Obs. Forms: 5–6 trype, 6 tryp, trip, (7 trape), 7–8 tripe. [a. OF. tripe (1374 in Godef., Compl.; cf. also triperie 1275), ‘étoffe de laine ou de fil travaillée comme le velours’; according to Littré, so called from its resemblance to the interior of the paunch of ruminants.] An imitation velvet of wool or thread; ‘mock-velvet,’ velveteen, fustian. Also tripe of velvet (F. tripe de velours), and tripe velvet; hence also † Triped (trypit, tript) a. applied to velvet.

1

c. 1430.  Brut, 459. Clothed in scarlet, with furred hodes, and round standynge cappes of Trype.

2

1542–3.  Acc. Ld. High Treas. Scot., VIII. 176. Ane elne trype velvet, price xiiij s.

3

1565.  in Hay Fleming, Reform.
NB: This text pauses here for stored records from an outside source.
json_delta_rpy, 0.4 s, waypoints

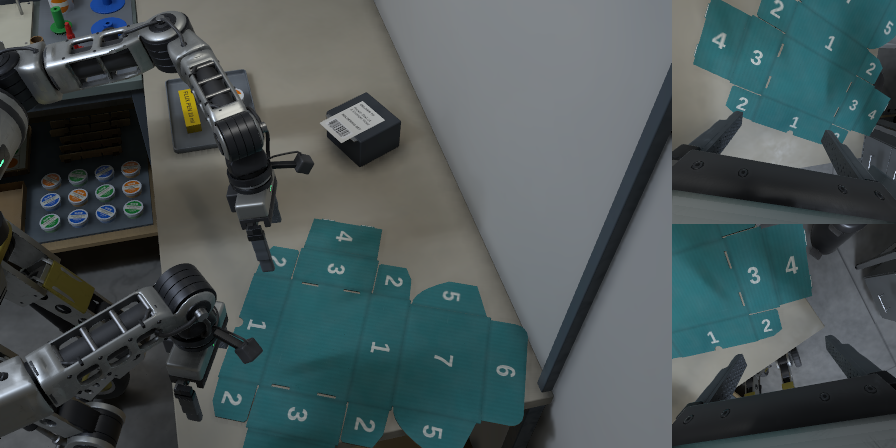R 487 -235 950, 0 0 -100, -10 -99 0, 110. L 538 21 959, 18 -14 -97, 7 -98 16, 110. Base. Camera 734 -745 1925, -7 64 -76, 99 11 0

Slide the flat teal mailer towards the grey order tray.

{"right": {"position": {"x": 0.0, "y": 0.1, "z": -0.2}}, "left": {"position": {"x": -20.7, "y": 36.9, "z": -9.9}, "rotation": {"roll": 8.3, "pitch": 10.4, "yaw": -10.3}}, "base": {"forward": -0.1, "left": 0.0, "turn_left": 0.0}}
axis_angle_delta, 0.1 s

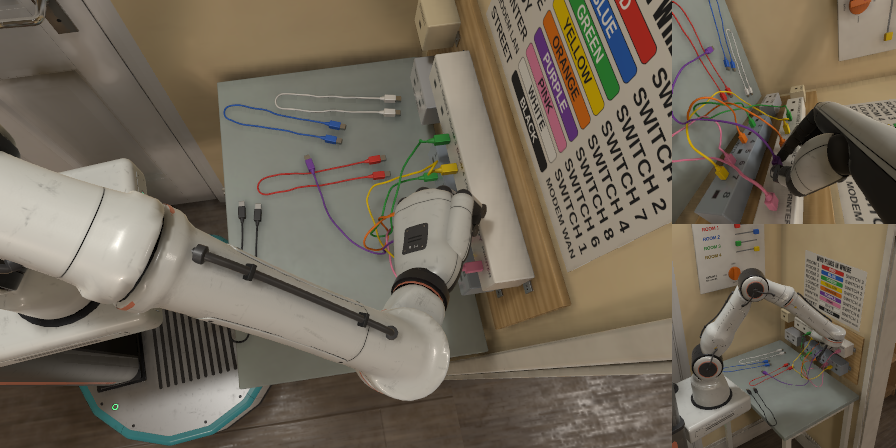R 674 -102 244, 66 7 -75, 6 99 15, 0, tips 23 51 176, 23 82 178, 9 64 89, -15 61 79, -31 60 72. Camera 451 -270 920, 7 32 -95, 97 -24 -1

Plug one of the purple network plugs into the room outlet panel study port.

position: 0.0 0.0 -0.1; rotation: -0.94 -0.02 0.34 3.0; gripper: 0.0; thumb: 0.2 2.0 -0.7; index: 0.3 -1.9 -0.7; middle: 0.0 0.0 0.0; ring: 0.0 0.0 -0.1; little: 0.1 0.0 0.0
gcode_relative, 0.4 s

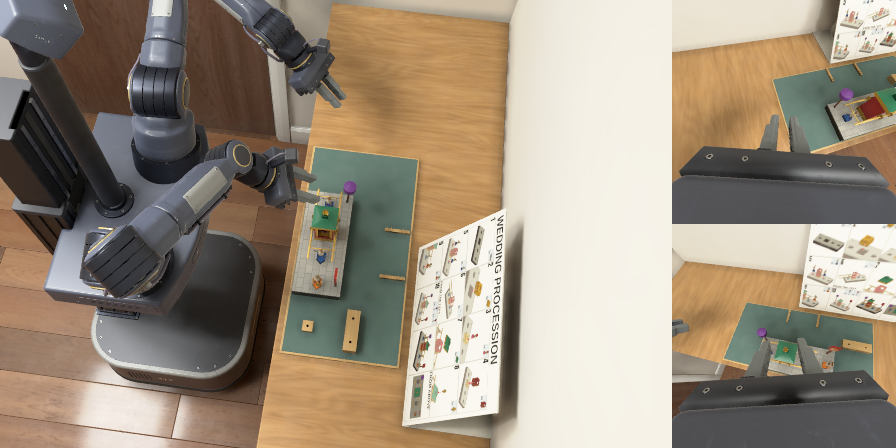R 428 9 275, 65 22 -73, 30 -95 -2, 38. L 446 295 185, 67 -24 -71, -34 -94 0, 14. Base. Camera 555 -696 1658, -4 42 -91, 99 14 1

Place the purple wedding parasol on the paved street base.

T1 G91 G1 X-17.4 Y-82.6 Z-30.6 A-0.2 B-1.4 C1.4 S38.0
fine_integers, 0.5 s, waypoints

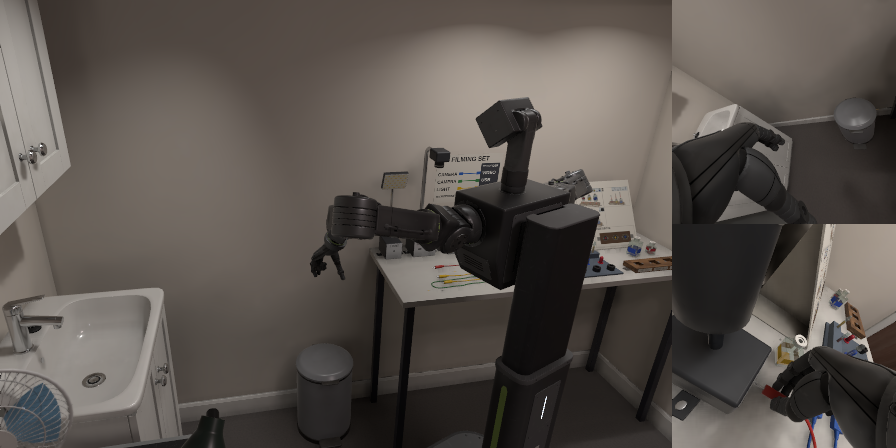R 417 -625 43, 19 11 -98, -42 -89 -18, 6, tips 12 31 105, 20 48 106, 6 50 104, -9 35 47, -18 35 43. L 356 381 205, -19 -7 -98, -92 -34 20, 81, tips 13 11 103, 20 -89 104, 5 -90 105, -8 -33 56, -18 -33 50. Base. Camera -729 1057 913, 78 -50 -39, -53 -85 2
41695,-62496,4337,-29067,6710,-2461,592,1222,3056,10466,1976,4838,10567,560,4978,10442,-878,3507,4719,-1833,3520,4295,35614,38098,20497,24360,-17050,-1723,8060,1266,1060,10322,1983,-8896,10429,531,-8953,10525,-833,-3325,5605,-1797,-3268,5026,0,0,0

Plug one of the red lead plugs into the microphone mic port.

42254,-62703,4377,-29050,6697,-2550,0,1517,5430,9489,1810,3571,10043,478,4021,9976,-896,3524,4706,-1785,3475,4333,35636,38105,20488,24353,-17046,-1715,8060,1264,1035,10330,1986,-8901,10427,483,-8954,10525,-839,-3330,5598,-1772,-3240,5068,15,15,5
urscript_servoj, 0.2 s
Scotl. (1910), 609. Twa stuillis coverit with trypit wellwott.

4

1598.  Florio, Trippa, a kinde of tripe veluet that they make womens saddles with, called fustian of Naples.

5

1612.  Inv., in A. McKay, Hist. Kilmarnock (1880), 308. Four cuschownis of tripe veluet.

6

1656.  Acts & Ordin. Parl., c. 20 Rates (Scobell) 467. Fustians called … Naples Fustians, Trape, or Velure plain.

7

[cf. 1660.  Act 12 Chas. II., c. 4 (Schedule of Rates), Naples fustians tript.]

8

1714.  Fr. Bk. of Rates, 80. Tripes of Velvet, per Piece of 10 Ells 03 10.